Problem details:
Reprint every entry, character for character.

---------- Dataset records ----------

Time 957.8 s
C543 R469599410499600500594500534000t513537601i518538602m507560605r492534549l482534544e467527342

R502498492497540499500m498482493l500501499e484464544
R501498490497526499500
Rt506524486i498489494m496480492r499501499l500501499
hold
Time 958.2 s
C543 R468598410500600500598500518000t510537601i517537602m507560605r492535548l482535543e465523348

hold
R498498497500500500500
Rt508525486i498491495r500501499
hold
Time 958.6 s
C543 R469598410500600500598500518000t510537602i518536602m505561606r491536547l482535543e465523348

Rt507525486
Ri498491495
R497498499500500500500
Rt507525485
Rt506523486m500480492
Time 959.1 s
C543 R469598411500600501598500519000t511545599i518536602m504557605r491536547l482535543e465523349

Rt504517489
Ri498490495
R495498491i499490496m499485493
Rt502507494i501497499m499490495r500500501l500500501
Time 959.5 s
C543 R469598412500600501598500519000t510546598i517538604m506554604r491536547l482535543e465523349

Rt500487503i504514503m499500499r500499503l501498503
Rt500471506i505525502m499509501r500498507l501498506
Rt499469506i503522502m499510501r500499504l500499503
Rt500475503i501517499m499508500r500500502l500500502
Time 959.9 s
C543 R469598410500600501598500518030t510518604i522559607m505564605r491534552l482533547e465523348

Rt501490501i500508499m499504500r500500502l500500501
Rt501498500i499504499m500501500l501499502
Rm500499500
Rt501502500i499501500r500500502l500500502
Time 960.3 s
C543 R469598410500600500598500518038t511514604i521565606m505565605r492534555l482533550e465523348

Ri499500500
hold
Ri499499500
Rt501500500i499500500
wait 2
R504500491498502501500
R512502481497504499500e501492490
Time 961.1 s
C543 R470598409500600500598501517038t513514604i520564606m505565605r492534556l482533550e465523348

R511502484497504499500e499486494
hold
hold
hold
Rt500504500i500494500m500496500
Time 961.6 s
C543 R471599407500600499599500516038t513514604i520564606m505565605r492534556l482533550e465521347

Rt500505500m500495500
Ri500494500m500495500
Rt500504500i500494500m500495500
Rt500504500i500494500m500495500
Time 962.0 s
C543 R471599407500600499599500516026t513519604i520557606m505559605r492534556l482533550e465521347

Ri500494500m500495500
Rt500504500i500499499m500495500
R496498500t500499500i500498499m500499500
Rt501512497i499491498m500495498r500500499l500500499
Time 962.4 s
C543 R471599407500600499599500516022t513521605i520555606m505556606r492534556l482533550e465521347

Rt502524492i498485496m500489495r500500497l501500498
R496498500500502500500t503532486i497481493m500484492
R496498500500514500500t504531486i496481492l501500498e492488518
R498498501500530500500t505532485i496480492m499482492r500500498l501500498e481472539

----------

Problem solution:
Time 957.8 s
C543 R469599410499600500594500534000t513537601i518538602m507560605r492534549l482534544e467527342

R502498492497540499500m498482493l500501499e484464544
R501498490497526499500
Rt506524486i498489494m496480492r499501499l500501499
hold
Time 958.2 s
C543 R468598410500600500598500518000t510537601i517537602m507560605r492535548l482535543e465523348

hold
R498498497500500500500
Rt508525486i498491495r500501499
hold
Time 958.6 s
C543 R469598410500600500598500518000t510537602i518536602m505561606r491536547l482535543e465523348

Rt507525486
Ri498491495
R497498499500500500500
Rt507525485
Rt506523486m500480492
Time 959.1 s
C543 R469598411500600501598500519000t511545599i518536602m504557605r491536547l482535543e465523349

Rt504517489
Ri498490495
R495498491i499490496m499485493
Rt502507494i501497499m499490495r500500501l500500501
Time 959.5 s
C543 R469598412500600501598500519000t510546598i517538604m506554604r491536547l482535543e465523349

Rt500487503i504514503m499500499r500499503l501498503
Rt500471506i505525502m499509501r500498507l501498506
Rt499469506i503522502m499510501r500499504l500499503
Rt500475503i501517499m499508500r500500502l500500502
Time 959.9 s
C543 R469598410500600501598500518030t510518604i522559607m505564605r491534552l482533547e465523348

Rt501490501i500508499m499504500r500500502l500500501
Rt501498500i499504499m500501500l501499502
Rm500499500
Rt501502500i499501500r500500502l500500502
Time 960.3 s
C543 R469598410500600500598500518038t511514604i521565606m505565605r492534555l482533550e465523348

Ri499500500
hold
Ri499499500
Rt501500500i499500500
wait 2
R504500491498502501500
R512502481497504499500e501492490
Time 961.1 s
C543 R470598409500600500598501517038t513514604i520564606m505565605r492534556l482533550e465523348

R511502484497504499500e499486494
hold
hold
hold
Rt500504500i500494500m500496500
Time 961.6 s
C543 R471599407500600499599500516038t513514604i520564606m505565605r492534556l482533550e465521347

Rt500505500m500495500
Ri500494500m500495500
Rt500504500i500494500m500495500
Rt500504500i500494500m500495500
Time 962.0 s
C543 R471599407500600499599500516026t513519604i520557606m505559605r492534556l482533550e465521347

Ri500494500m500495500
Rt500504500i500499499m500495500
R496498500t500499500i500498499m500499500
Rt501512497i499491498m500495498r500500499l500500499
Time 962.4 s
C543 R471599407500600499599500516022t513521605i520555606m505556606r492534556l482533550e465521347

Rt502524492i498485496m500489495r500500497l501500498
R496498500500502500500t503532486i497481493m500484492
R496498500500514500500t504531486i496481492l501500498e492488518
R498498501500530500500t505532485i496480492m499482492r500500498l501500498e481472539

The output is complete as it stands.